3.10.6. `wc.cpp`

Time: 00:06:23 | Download: Large, Large (CC), Small | Streaming, Streaming (CC) | Slides (PDF)

Review

The wc example relies on concepts introduced previously in this chapter. Please review the following as needed:

The Unix and Linux operating systems provide a utility named wc (short for word count) that counts the words, lines, and characters in a list of files. The utility prints the counts for each file and the totals for all files in the list. We'll write a simplified version of the wc utility to demonstrate a more complex switch statement. However, this program is uninteresting and difficult to test if it takes input only from the console. So, we'll jump ahead and see how to read input from a file. Like the original wc program, our version will also count words, lines, and characters. Unlike the original, our version will read data from only one file and will lack the command line options or switches altering the counts.

`wc` Test Case

Our first task is to create a test case - simple data that we can use to verify that the program produces the correct counts. Creating a test case or even thinking about testing a program before writing it may seem odd. However, in organizations with separate development and quality assurance teams, it's common for the teams to work in parallel and cooperate. Focusing on the test case data helps guide us through the steps to solve the problem. The representation and the associated algorithmic steps developed from it will bridge the problem and the programmed solution.

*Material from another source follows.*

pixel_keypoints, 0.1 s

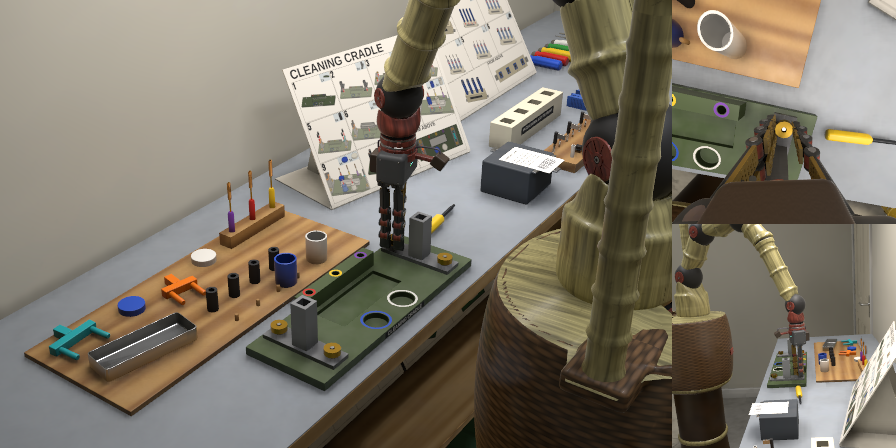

See the\n quick red\n fox	3 lines 5 words 17 alphabetic characters 2 space or blank characters 2 new-line characters
Test Case

Word count program test case. Our test case consists of just five words spread over three lines. We can easily count the characters (letters A-Z, a-z, digits 0-9, and punctuation marks). But the spaces and tabs between the words and the new-line characters separating each line are also characters. (The \n appearing in the test data is an escape sequence representing a single new-line character.) So, totaled, there are 21 characters in the test case.

Solving The `wc` Problem

Typically, writing a program to solve a problem requires solving many sub-problems before programming can begin. Even after we simplify the program, it has five sub-problems that we must solve. The first sub-problem is defining what we mean by a "word." We must develop algorithms for the next three sub-problems: counting characters, lines, and words. The last sub-problem, reading data from a file, is a special case because we do not formally learn how to do this until much later in the textbook.

What is a word?

For this demonstration, we'll define a word simply as a sequence of characters separated by white space, where white space is a space, a tab, or a new line. This definition implies that we should treat digits and punctuation marks like the alphabetic characters A-Z and a-z. How we count words will depend on this definition. For example, hello*@ 12#$ is counted as two words. The program will use an accumulator, words, to count the number of words in a file.

Counting characters

The program will also need an accumulator, chars, to keep a count of the number of characters in the input file. The program will read data from the file one character at a time, which makes counting the characters very easy: read a character and increment the count by one.

Counting lines

The program will need another accumulator, lines, to count the number of lines in the input file. Although it is possible to read text one line at a time, which makes counting lines very easy, doing so makes it more difficult to count words and characters. A single new-line character separates Each line from its neighbors in a text file. It's easy to count the new-line characters, but there are two important considerations:

First, most people would say that the test case illustrated in Figure 1 contains three lines, but the data only contains two new-line characters. Now, we face an inconsistency over which we have no control. Some systems treat the new-line line character as a line terminator and require a new line at the end of every line; other systems treat the new-line character as a line separator, which is optional at the end of the last line. For this example, we'll create the test case with the Visual Studio editor on a Windows system, so we'll treat the new-line character as a line separator as it appears in Figure 1. We'll also compensate for the difference between the apparent number of lines and the number of new-line characters by taking the rare step of initializing the accumulator variable to 1 rather than to 0.
The second consideration is that the new-line character serves two purposes. It is both a white-space character that separates words and a line separator. Interpreting the new-line character in both ways is the primary feature of the switch statement demonstration.

Counting words

Finally, counting the words in a file requires one more accumulator, words, and introduces a new problem that requires a new kind of variable. Words have at least one character, but they may be arbitrarily long. So, as the program reads each character in a word, it must be careful not to count the word more than once. The program will use a flag, in_word, to "remember" if it is currently in a word (i.e., reading characters that are part of a word) or not. There are only two possibilities: either the program will be in a word or not. So, we can make the flag a variable of type bool. The program uses all white-space characters as word separators, so we set the flag to false whenever any of the white-space characters are detected and set it to true whenever a non-white-space character is input. We will only count words when the program reads the first character of the word from the file.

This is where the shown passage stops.